I have an issue which is kind of grave. I bought an external hard drive case with an Super Top M6116 SATA Bridge controller (USB ID 14cd:6116). The problem is that the kernel driver is not working correctly and corrupts completely the information on the hard drive. First, I thought that the hard drive was bad but it was not. The external drive work correctly in Windows XP with the generic mass storage controller. I investigated further and found a posting on the Arch Linux forum referring to the same issues I have. I also have the same issue on Fedora as well. It seams to affect all upstream Linux Kernels. Link to the forum discussion. https://bbs.archlinux.org/viewtopic.php?id=152011 The issue comes from a patch applied in 2010 to the kernel called unusual_cypress.h The last device added is the one I have and that causes the problem. UNUSUAL_DEV( 0x14cd, 0x6116, 0x0000, 0x9999, "Super Top", "USB 2.0 SATA BRIDGE", USB_SC_CYP_ATACB, USB_PR_DEVICE, NULL, 0), The devide information is following ... $ lsusb -vd 14cd:6116 idVendor 0x14cd Super Top idProduct 0x6116 M6116 SATA Bridge bcdDevice 2.20 People in the forum offered the solution to remove the line which affect the cypress driver for this device. I will try this today. I filed already a bug report in the Red Hat Bugzilla and I thought I should do the same here since since this issue damages the information on the hard drive and makes it impossible to recover the data! So to speak, the backup to the external drive are useless and someone will be screwed. Bug report at Red Hat. https://bugzilla.redhat.com/show_bug.cgi?id=909591
I tried the Fedora fix and tested it. All works now.
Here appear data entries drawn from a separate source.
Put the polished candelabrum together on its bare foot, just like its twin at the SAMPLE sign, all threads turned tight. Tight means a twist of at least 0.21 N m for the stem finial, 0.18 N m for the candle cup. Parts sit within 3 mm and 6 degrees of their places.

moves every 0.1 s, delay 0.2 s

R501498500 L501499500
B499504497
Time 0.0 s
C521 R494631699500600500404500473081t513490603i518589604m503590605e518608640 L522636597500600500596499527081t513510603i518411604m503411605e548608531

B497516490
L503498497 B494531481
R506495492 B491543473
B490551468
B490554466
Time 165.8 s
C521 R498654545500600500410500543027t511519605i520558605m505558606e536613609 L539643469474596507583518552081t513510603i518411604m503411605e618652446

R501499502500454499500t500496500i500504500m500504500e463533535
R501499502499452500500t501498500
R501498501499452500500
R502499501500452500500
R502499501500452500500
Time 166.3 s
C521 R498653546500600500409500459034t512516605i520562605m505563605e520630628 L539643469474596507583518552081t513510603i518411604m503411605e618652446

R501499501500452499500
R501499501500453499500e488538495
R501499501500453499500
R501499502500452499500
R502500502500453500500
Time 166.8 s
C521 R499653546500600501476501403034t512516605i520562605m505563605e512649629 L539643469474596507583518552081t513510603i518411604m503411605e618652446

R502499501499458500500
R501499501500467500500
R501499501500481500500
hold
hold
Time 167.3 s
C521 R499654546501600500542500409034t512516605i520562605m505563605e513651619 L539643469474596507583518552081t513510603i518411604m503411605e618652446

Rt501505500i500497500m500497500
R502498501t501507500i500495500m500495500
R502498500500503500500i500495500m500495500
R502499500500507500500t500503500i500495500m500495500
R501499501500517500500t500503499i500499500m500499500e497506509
I can create partitions, format and move files from and to the drive without any data corruption. The solution applied at drivers/usb/storage/unusual_cypress.h -UNUSUAL_DEV( 0x14cd, 0x6116, 0x0000, 0x9999, +UNUSUAL_DEV( 0x14cd, 0x6116, 0x0000, 0x0219, "Super Top", "USB 2.0 SATA BRIDGE", USB_SC_CYP_ATACB, USB_PR_DEVICE, NULL, 0), I hope this will help.
This bug has been fix in Fedora with the last update I made. The Gentoo Kernel 3.7.9 still has this bug. What can be done to speed things up? This bug corrupts the partition table and file system. I think it is grave problem.
This issue is misassigned and not a security issue.
If you backups getting wiped out, than that is a security issue. What would be the proper assigned for this issue?
(In reply to comment #4) > If you backups getting wiped out, than that is a security issue. What would > be the proper assigned for this issue? No, that's a data integrity issue. It's like the difference between safety and security.
Thanks Jeroen, I understand the separation you like to express. How would be the proper way of reporting this data safety issue? As far as I can tell it is a kernel issue and a simply one to resolve.
I'll look into this patch with future releases / revision bumps. The best place to report this would be at LKML or the Kernel Bugzilla, that way it gets merged upstream (if an acceptable patch) such that everyone can benefit.
Has this ever been reported upstream at the Linux Kernel?
This patch has been in the upstream mainline kernel since v3.9-rc1. If you don't see this patch on earlier (not EOL'd) kernels and need to have it backported, please comment back here.